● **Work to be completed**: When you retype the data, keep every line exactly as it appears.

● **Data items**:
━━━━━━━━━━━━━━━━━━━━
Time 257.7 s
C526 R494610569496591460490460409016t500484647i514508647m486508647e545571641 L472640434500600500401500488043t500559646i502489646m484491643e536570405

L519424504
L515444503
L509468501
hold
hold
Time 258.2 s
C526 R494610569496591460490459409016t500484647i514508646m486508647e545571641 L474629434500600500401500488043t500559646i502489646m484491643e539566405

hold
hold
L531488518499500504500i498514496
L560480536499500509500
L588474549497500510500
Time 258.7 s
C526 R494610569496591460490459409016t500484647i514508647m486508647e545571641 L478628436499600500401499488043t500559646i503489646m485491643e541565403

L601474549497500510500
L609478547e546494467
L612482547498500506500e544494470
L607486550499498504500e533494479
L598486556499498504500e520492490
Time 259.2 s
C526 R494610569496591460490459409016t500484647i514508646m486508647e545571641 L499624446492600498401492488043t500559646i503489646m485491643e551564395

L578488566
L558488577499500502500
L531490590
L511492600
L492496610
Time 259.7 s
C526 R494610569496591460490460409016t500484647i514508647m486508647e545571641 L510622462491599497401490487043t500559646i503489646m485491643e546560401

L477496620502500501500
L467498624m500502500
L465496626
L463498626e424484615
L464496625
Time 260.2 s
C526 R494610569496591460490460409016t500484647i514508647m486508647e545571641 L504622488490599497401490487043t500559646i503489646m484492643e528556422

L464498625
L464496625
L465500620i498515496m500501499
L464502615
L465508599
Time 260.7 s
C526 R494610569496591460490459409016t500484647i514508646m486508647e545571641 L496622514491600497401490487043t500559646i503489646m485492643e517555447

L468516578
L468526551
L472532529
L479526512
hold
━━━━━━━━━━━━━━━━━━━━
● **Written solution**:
Time 257.7 s
C526 R494610569496591460490460409016t500484647i514508647m486508647e545571641 L472640434500600500401500488043t500559646i502489646m484491643e536570405

L519424504
L515444503
L509468501
hold
hold
Time 258.2 s
C526 R494610569496591460490459409016t500484647i514508646m486508647e545571641 L474629434500600500401500488043t500559646i502489646m484491643e539566405

hold
hold
L531488518499500504500i498514496
L560480536499500509500
L588474549497500510500
Time 258.7 s
C526 R494610569496591460490459409016t500484647i514508647m486508647e545571641 L478628436499600500401499488043t500559646i503489646m485491643e541565403

L601474549497500510500
L609478547e546494467
L612482547498500506500e544494470
L607486550499498504500e533494479
L598486556499498504500e520492490
Time 259.2 s
C526 R494610569496591460490459409016t500484647i514508646m486508647e545571641 L499624446492600498401492488043t500559646i503489646m485491643e551564395

L578488566
L558488577499500502500
L531490590
L511492600
L492496610
Time 259.7 s
C526 R494610569496591460490460409016t500484647i514508647m486508647e545571641 L510622462491599497401490487043t500559646i503489646m485491643e546560401

L477496620502500501500
L467498624m500502500
L465496626
L463498626e424484615
L464496625
Time 260.2 s
C526 R494610569496591460490460409016t500484647i514508647m486508647e545571641 L504622488490599497401490487043t500559646i503489646m484492643e528556422

L464498625
L464496625
L465500620i498515496m500501499
L464502615
L465508599
Time 260.7 s
C526 R494610569496591460490459409016t500484647i514508646m486508647e545571641 L496622514491600497401490487043t500559646i503489646m485492643e517555447

L468516578
L468526551
L472532529
L479526512
hold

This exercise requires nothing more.